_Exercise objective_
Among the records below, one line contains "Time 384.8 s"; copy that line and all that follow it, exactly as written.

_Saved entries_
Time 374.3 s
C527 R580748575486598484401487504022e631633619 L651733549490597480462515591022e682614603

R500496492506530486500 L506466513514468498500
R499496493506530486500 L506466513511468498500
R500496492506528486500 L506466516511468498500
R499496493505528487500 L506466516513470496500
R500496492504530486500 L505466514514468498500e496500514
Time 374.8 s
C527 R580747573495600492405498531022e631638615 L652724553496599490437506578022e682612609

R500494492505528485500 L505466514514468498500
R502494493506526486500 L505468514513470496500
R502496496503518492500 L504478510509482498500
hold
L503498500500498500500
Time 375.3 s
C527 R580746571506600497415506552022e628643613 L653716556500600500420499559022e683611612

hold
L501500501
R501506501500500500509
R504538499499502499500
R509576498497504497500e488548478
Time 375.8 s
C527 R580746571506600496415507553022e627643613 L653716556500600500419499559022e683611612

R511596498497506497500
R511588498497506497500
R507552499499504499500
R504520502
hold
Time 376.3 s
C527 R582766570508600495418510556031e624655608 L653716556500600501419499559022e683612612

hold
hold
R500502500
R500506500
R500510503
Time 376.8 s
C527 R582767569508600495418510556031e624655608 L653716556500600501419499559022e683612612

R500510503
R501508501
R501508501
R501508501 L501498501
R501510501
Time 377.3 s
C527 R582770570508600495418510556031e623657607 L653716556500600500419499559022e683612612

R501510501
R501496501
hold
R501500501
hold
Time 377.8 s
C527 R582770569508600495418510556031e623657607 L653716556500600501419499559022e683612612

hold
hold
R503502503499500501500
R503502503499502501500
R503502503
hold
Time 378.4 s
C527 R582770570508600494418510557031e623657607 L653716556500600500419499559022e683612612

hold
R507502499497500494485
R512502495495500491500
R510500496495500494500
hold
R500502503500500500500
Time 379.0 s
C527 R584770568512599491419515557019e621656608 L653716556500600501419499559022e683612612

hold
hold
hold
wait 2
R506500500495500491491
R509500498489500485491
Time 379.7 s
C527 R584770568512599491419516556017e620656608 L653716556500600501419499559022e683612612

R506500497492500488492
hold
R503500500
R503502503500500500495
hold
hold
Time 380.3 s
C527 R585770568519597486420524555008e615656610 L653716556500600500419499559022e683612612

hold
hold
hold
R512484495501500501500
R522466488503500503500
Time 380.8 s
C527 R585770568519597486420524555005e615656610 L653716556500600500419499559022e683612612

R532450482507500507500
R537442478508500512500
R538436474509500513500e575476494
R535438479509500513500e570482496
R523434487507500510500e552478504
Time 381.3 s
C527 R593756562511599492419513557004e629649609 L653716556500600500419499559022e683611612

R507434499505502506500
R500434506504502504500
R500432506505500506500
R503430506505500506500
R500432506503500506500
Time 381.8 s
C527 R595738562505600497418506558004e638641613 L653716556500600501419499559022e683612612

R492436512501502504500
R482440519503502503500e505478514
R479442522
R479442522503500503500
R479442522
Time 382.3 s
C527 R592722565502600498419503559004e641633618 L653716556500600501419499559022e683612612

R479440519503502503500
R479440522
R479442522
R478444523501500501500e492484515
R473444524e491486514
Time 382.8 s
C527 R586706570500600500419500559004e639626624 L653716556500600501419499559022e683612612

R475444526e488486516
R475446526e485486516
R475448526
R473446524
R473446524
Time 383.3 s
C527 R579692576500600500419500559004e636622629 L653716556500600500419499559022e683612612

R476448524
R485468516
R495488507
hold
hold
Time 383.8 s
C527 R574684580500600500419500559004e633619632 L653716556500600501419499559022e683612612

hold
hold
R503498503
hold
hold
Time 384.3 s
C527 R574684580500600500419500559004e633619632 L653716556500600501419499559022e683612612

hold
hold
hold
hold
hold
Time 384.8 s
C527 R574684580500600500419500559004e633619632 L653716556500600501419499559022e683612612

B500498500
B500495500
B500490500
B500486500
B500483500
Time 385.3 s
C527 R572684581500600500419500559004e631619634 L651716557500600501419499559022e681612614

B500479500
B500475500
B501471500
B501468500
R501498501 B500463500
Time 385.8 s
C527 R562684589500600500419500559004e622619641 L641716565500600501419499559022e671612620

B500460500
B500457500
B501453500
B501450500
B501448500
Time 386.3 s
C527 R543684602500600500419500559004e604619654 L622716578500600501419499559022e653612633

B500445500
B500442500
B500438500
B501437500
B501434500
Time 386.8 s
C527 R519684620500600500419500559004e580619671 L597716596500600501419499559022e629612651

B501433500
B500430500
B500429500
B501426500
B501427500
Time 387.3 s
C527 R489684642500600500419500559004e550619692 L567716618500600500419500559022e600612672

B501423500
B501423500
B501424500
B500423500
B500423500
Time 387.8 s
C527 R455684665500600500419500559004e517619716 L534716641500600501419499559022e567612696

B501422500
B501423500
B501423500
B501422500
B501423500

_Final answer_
Time 384.8 s
C527 R574684580500600500419500559004e633619632 L653716556500600501419499559022e683612612

B500498500
B500495500
B500490500
B500486500
B500483500
Time 385.3 s
C527 R572684581500600500419500559004e631619634 L651716557500600501419499559022e681612614

B500479500
B500475500
B501471500
B501468500
R501498501 B500463500
Time 385.8 s
C527 R562684589500600500419500559004e622619641 L641716565500600501419499559022e671612620

B500460500
B500457500
B501453500
B501450500
B501448500
Time 386.3 s
C527 R543684602500600500419500559004e604619654 L622716578500600501419499559022e653612633

B500445500
B500442500
B500438500
B501437500
B501434500
Time 386.8 s
C527 R519684620500600500419500559004e580619671 L597716596500600501419499559022e629612651

B501433500
B500430500
B500429500
B501426500
B501427500
Time 387.3 s
C527 R489684642500600500419500559004e550619692 L567716618500600500419500559022e600612672

B501423500
B501423500
B501424500
B500423500
B500423500
Time 387.8 s
C527 R455684665500600500419500559004e517619716 L534716641500600501419499559022e567612696

B501422500
B501423500
B501423500
B501422500
B501423500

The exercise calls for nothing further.